В тот же вечер мы поселились в отеле «Трианон», в Версале. Именно тут я начал инсценировать «Голод» Кнута Гамсуна. Обстановка никак не отражалась на нашем внутреннем мире!
Незадолго до этого я приобрел великолепный датский фургончик, который возил на прицепе за фордовским «Родстером», — прямо-таки спальный вагон в миниатюре с обшивкой из красного дерева. Каково же было удивление обслуживающего персонала в отеле — грумов, метрдотелей, портье, когда я, подъехав к парадному подъезду, увозил свою «пайщицу», как цыган умыкает возлюбленную.
Мы ездили даже в Нормандию, где, между Онфлером и Вилервилем, Мадлен поселила свой выводок — мужа, сына, слуг и прочих «родственников», более или менее близких. Я ставил свой прицеп на соседней лужайке, в двадцати метрах от моря.

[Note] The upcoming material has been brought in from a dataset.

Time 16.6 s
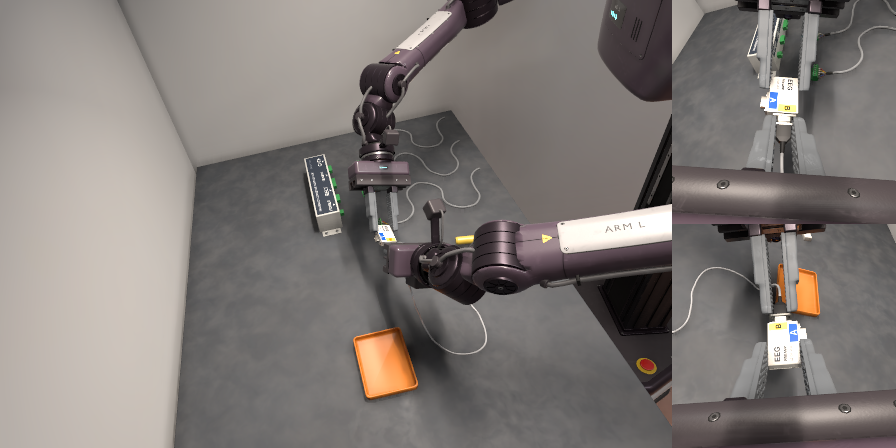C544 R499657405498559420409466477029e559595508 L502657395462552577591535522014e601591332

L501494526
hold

Моя работа над «Голодом» продолжалась. Однажды вечером я прочитал первое действие Шарлю, Мадлен и маленькому Жан-Пьеру. Это был еще только контрапункт. Жан-Пьер прозвал такого рода театрта-га-даг. Так оно и осталось — я взял это слово на вооружение.
Наша жизнь шла вперед семимильными шагами. В сентябре 1938 года мы снимаем в Булони современный дом с садом и сторожкой садовника — для меня. Мадлен и Жан-Пьер поселятся в доме среди цветов и сосен.
Я снимался в фильме за фильмом. Породив моду на растрепанные волосы, я становлюсь настоящим маленьким Бельмондо. Мой дед, тоже простивший меня, как-то сказал:
— В твоем кино требуются не только парни, как ты, но, случается, и старики. Я бы тоже прекрасно мог сниматься. Почему ты меня не пристроишь к кино?
Ему было, как он любил говорить, что-то около восьмидесяти трех. Ренты ему не хватало, у сына дела шли неважно, и я ему выплачивал небольшое пособие. Я был очень доволен.
Дюллен предлагает мне стать партнером. Ему кажется, что он исчерпал все ресурсы Ателье. Он стремится расширить рамки, думает о театре в Париже — Режан или Сары Бернар. Я буду его принцем-наследником.
Мы договорились обо всем. Я вернусь в Ателье, чтобы поставить «Земля кругла» Салакру (осень 38-го); беру на себя вторую половину сезона (март 39-го). Поставлю «Гамлета» Жюля Лафорга, режиссер — Шарль Гранваль, и «Голод» по Кнуту Гамсуну. А с осени 39-го возьму в свои руки Ателье, в то время как Дюллен обоснуется в театре Режан.